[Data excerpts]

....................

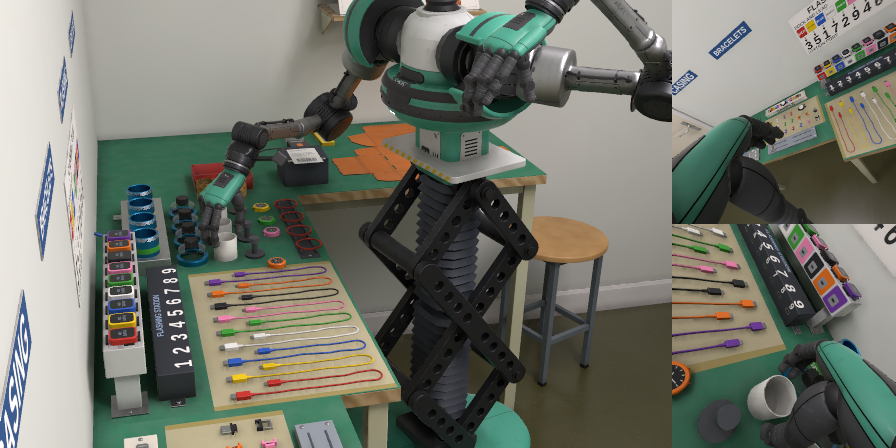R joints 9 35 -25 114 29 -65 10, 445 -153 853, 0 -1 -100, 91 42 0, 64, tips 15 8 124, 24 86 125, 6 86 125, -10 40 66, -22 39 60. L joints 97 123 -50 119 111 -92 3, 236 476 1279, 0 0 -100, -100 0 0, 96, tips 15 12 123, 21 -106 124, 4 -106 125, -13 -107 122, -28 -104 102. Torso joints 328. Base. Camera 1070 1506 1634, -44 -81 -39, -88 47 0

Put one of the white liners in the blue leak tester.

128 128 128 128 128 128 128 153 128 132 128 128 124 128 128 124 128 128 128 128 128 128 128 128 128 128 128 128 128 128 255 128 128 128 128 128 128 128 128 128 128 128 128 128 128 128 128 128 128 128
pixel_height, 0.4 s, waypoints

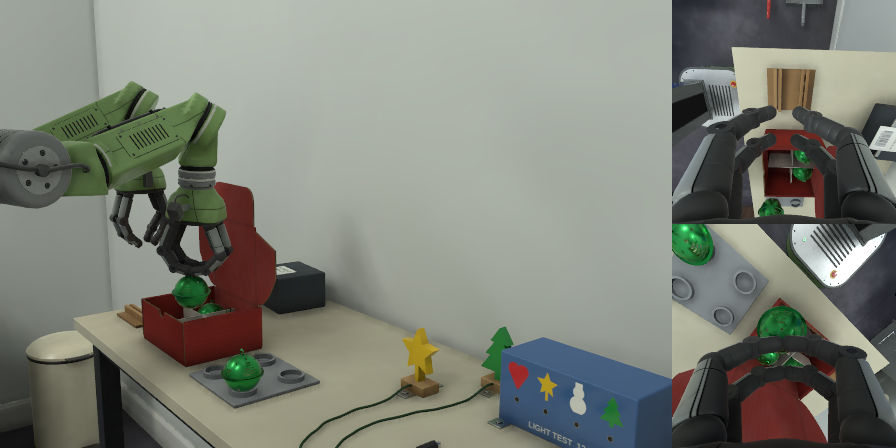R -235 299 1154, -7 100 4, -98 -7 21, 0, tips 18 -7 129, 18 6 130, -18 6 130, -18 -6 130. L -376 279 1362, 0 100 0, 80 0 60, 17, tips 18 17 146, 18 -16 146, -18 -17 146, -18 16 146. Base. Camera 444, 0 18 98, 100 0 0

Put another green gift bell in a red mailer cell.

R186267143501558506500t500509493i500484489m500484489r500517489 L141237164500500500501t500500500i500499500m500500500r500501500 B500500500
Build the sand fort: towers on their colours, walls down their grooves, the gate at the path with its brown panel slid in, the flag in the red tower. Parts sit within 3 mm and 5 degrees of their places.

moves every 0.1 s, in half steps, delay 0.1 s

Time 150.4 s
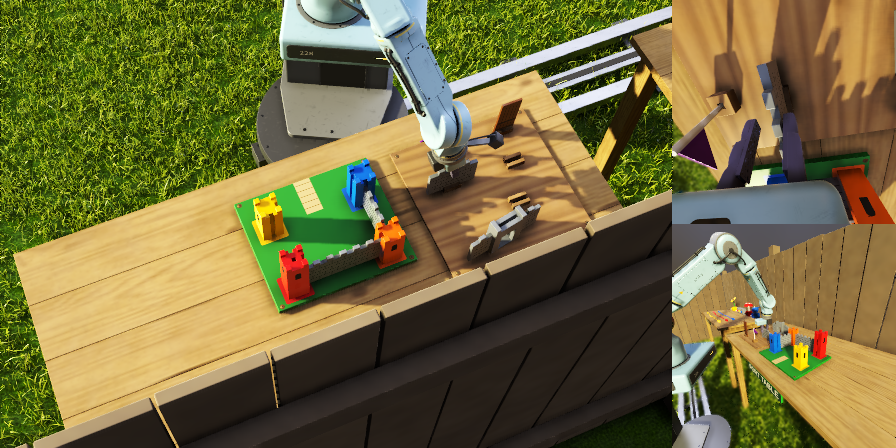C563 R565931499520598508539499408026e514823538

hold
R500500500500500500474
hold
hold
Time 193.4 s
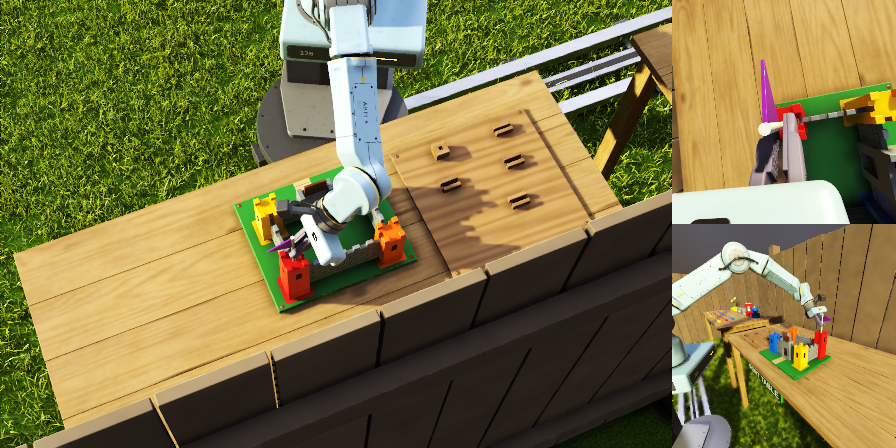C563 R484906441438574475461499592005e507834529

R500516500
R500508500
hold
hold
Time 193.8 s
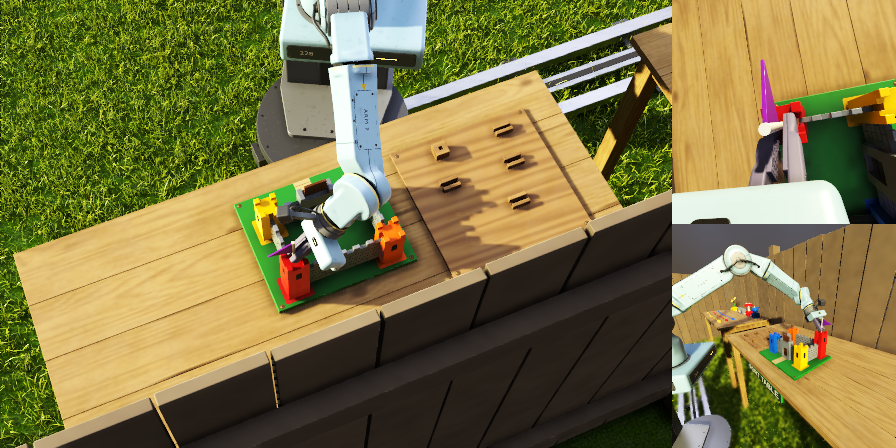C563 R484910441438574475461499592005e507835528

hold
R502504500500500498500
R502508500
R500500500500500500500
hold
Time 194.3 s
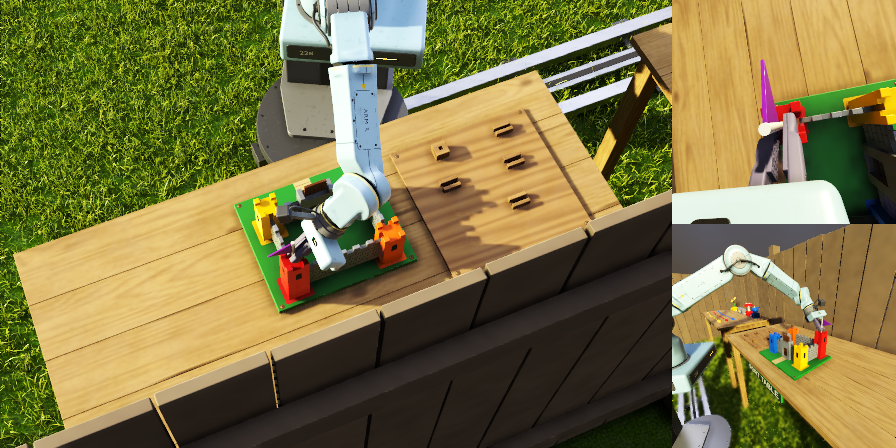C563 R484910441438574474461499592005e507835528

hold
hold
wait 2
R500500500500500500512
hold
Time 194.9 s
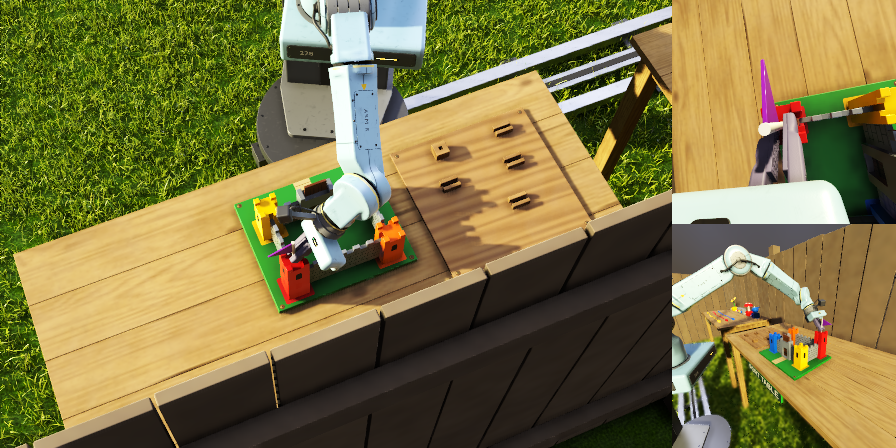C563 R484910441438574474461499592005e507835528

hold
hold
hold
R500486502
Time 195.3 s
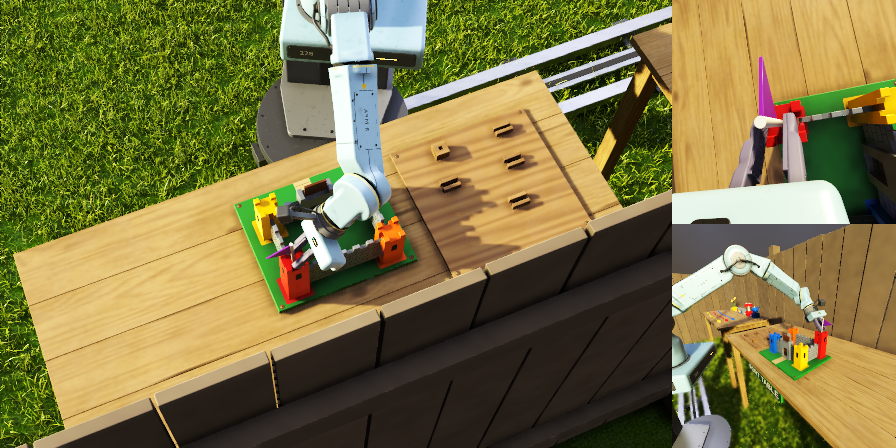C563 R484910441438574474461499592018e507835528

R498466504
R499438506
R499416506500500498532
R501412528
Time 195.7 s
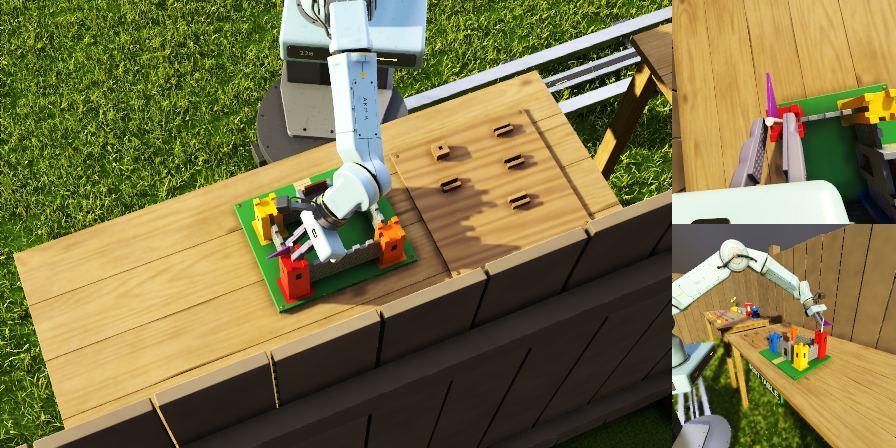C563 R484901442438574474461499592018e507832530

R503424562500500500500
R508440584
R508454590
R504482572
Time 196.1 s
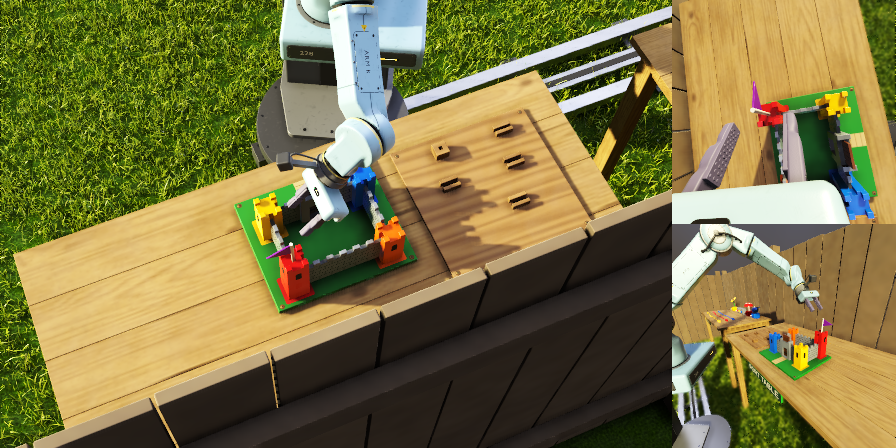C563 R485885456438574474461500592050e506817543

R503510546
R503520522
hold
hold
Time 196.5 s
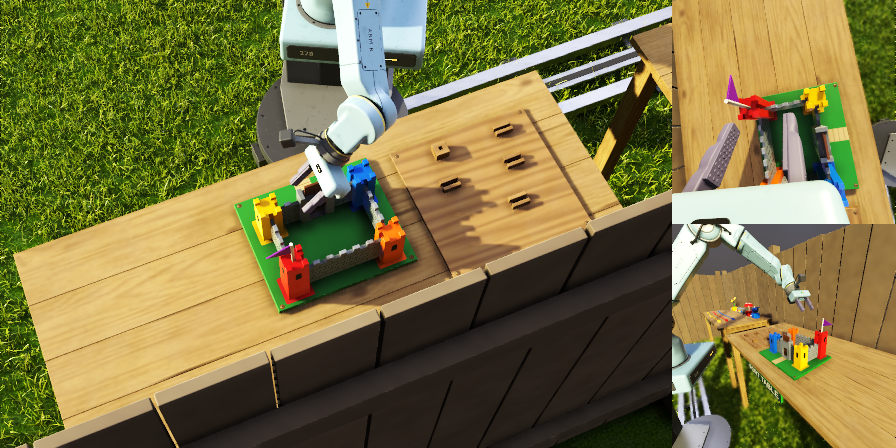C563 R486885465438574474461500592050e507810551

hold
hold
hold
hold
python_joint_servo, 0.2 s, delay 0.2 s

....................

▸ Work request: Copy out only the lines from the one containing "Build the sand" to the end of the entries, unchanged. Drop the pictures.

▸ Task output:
Build the sand fort: towers on their colours, walls down their grooves, the gate at the path with its brown panel slid in, the flag in the red tower. Parts sit within 3 mm and 5 degrees of their places.

moves every 0.1 s, in half steps, delay 0.1 s

Time 150.4 s
C563 R565931499520598508539499408026e514823538

hold
R500500500500500500474
hold
hold
Time 193.4 s
C563 R484906441438574475461499592005e507834529

R500516500
R500508500
hold
hold
Time 193.8 s
C563 R484910441438574475461499592005e507835528

hold
R502504500500500498500
R502508500
R500500500500500500500
hold
Time 194.3 s
C563 R484910441438574474461499592005e507835528

hold
hold
wait 2
R500500500500500500512
hold
Time 194.9 s
C563 R484910441438574474461499592005e507835528

hold
hold
hold
R500486502
Time 195.3 s
C563 R484910441438574474461499592018e507835528

R498466504
R499438506
R499416506500500498532
R501412528
Time 195.7 s
C563 R484901442438574474461499592018e507832530

R503424562500500500500
R508440584
R508454590
R504482572
Time 196.1 s
C563 R485885456438574474461500592050e506817543

R503510546
R503520522
hold
hold
Time 196.5 s
C563 R486885465438574474461500592050e507810551

hold
hold
hold
hold
python_joint_servo, 0.2 s, delay 0.2 s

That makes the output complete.